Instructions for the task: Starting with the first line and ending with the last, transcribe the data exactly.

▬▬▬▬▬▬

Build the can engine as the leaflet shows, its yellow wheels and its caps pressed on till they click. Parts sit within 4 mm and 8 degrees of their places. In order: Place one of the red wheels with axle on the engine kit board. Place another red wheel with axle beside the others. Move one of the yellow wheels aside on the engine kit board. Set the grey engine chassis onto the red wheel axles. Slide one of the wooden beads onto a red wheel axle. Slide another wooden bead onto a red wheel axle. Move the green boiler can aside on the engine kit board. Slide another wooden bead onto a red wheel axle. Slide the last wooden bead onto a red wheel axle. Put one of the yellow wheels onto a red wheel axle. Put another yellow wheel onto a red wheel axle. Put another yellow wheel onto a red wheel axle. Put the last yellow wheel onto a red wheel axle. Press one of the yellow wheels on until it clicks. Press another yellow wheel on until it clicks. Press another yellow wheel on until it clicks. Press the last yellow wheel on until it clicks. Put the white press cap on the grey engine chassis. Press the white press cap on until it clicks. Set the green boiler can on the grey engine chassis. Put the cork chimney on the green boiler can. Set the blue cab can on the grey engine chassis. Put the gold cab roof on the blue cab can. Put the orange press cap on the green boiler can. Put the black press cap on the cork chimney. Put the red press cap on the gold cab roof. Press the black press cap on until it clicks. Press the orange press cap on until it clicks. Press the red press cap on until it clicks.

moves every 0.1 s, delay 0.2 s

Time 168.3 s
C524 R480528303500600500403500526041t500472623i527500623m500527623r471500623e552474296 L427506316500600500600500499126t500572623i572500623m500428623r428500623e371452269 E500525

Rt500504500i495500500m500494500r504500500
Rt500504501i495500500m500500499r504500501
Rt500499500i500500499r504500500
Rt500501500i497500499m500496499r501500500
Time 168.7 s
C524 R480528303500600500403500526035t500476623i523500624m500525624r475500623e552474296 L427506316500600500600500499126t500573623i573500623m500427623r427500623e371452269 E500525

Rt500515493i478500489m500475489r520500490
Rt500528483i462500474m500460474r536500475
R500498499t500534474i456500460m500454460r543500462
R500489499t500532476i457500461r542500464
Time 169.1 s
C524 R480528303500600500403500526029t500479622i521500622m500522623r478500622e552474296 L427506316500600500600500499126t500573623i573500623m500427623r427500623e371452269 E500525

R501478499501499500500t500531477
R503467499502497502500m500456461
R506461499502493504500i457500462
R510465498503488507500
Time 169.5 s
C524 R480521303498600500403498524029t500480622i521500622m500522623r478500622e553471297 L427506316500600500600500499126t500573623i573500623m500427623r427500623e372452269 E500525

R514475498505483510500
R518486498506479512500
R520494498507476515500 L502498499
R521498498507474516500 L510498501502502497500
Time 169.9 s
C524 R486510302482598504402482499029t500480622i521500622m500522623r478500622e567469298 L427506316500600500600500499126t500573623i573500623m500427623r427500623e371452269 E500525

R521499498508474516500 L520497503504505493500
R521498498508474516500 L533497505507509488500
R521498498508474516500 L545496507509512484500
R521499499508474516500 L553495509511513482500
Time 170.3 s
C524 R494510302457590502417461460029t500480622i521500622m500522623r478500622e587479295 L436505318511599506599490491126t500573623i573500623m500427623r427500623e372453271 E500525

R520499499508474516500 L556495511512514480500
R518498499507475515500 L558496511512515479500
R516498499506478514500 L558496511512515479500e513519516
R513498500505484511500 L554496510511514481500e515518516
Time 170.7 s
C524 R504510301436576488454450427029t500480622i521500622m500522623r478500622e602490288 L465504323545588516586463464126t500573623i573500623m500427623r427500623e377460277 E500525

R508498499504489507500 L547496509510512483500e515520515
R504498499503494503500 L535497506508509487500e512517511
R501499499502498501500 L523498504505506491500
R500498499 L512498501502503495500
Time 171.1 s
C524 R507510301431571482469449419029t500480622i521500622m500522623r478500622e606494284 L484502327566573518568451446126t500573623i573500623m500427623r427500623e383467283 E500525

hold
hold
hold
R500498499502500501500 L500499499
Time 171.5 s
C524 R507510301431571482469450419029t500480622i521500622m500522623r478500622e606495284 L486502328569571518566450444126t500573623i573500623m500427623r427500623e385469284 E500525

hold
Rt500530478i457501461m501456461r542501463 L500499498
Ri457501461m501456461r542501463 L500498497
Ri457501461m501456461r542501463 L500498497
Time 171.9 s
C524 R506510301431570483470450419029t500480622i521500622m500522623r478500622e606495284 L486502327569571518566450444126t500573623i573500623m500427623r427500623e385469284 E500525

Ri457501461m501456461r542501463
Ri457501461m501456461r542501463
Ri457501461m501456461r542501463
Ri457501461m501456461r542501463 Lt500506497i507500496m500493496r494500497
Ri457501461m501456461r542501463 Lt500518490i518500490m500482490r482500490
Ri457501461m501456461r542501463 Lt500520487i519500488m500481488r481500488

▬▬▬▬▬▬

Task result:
Build the can engine as the leaflet shows, its yellow wheels and its caps pressed on till they click. Parts sit within 4 mm and 8 degrees of their places. In order: Place one of the red wheels with axle on the engine kit board. Place another red wheel with axle beside the others. Move one of the yellow wheels aside on the engine kit board. Set the grey engine chassis onto the red wheel axles. Slide one of the wooden beads onto a red wheel axle. Slide another wooden bead onto a red wheel axle. Move the green boiler can aside on the engine kit board. Slide another wooden bead onto a red wheel axle. Slide the last wooden bead onto a red wheel axle. Put one of the yellow wheels onto a red wheel axle. Put another yellow wheel onto a red wheel axle. Put another yellow wheel onto a red wheel axle. Put the last yellow wheel onto a red wheel axle. Press one of the yellow wheels on until it clicks. Press another yellow wheel on until it clicks. Press another yellow wheel on until it clicks. Press the last yellow wheel on until it clicks. Put the white press cap on the grey engine chassis. Press the white press cap on until it clicks. Set the green boiler can on the grey engine chassis. Put the cork chimney on the green boiler can. Set the blue cab can on the grey engine chassis. Put the gold cab roof on the blue cab can. Put the orange press cap on the green boiler can. Put the black press cap on the cork chimney. Put the red press cap on the gold cab roof. Press the black press cap on until it clicks. Press the orange press cap on until it clicks. Press the red press cap on until it clicks.

moves every 0.1 s, delay 0.2 s

Time 168.3 s
C524 R480528303500600500403500526041t500472623i527500623m500527623r471500623e552474296 L427506316500600500600500499126t500572623i572500623m500428623r428500623e371452269 E500525

Rt500504500i495500500m500494500r504500500
Rt500504501i495500500m500500499r504500501
Rt500499500i500500499r504500500
Rt500501500i497500499m500496499r501500500
Time 168.7 s
C524 R480528303500600500403500526035t500476623i523500624m500525624r475500623e552474296 L427506316500600500600500499126t500573623i573500623m500427623r427500623e371452269 E500525

Rt500515493i478500489m500475489r520500490
Rt500528483i462500474m500460474r536500475
R500498499t500534474i456500460m500454460r543500462
R500489499t500532476i457500461r542500464
Time 169.1 s
C524 R480528303500600500403500526029t500479622i521500622m500522623r478500622e552474296 L427506316500600500600500499126t500573623i573500623m500427623r427500623e371452269 E500525

R501478499501499500500t500531477
R503467499502497502500m500456461
R506461499502493504500i457500462
R510465498503488507500
Time 169.5 s
C524 R480521303498600500403498524029t500480622i521500622m500522623r478500622e553471297 L427506316500600500600500499126t500573623i573500623m500427623r427500623e372452269 E500525

R514475498505483510500
R518486498506479512500
R520494498507476515500 L502498499
R521498498507474516500 L510498501502502497500
Time 169.9 s
C524 R486510302482598504402482499029t500480622i521500622m500522623r478500622e567469298 L427506316500600500600500499126t500573623i573500623m500427623r427500623e371452269 E500525

R521499498508474516500 L520497503504505493500
R521498498508474516500 L533497505507509488500
R521498498508474516500 L545496507509512484500
R521499499508474516500 L553495509511513482500
Time 170.3 s
C524 R494510302457590502417461460029t500480622i521500622m500522623r478500622e587479295 L436505318511599506599490491126t500573623i573500623m500427623r427500623e372453271 E500525

R520499499508474516500 L556495511512514480500
R518498499507475515500 L558496511512515479500
R516498499506478514500 L558496511512515479500e513519516
R513498500505484511500 L554496510511514481500e515518516
Time 170.7 s
C524 R504510301436576488454450427029t500480622i521500622m500522623r478500622e602490288 L465504323545588516586463464126t500573623i573500623m500427623r427500623e377460277 E500525

R508498499504489507500 L547496509510512483500e515520515
R504498499503494503500 L535497506508509487500e512517511
R501499499502498501500 L523498504505506491500
R500498499 L512498501502503495500
Time 171.1 s
C524 R507510301431571482469449419029t500480622i521500622m500522623r478500622e606494284 L484502327566573518568451446126t500573623i573500623m500427623r427500623e383467283 E500525

hold
hold
hold
R500498499502500501500 L500499499
Time 171.5 s
C524 R507510301431571482469450419029t500480622i521500622m500522623r478500622e606495284 L486502328569571518566450444126t500573623i573500623m500427623r427500623e385469284 E500525

hold
Rt500530478i457501461m501456461r542501463 L500499498
Ri457501461m501456461r542501463 L500498497
Ri457501461m501456461r542501463 L500498497
Time 171.9 s
C524 R506510301431570483470450419029t500480622i521500622m500522623r478500622e606495284 L486502327569571518566450444126t500573623i573500623m500427623r427500623e385469284 E500525

Ri457501461m501456461r542501463
Ri457501461m501456461r542501463
Ri457501461m501456461r542501463
Ri457501461m501456461r542501463 Lt500506497i507500496m500493496r494500497
Ri457501461m501456461r542501463 Lt500518490i518500490m500482490r482500490
Ri457501461m501456461r542501463 Lt500520487i519500488m500481488r481500488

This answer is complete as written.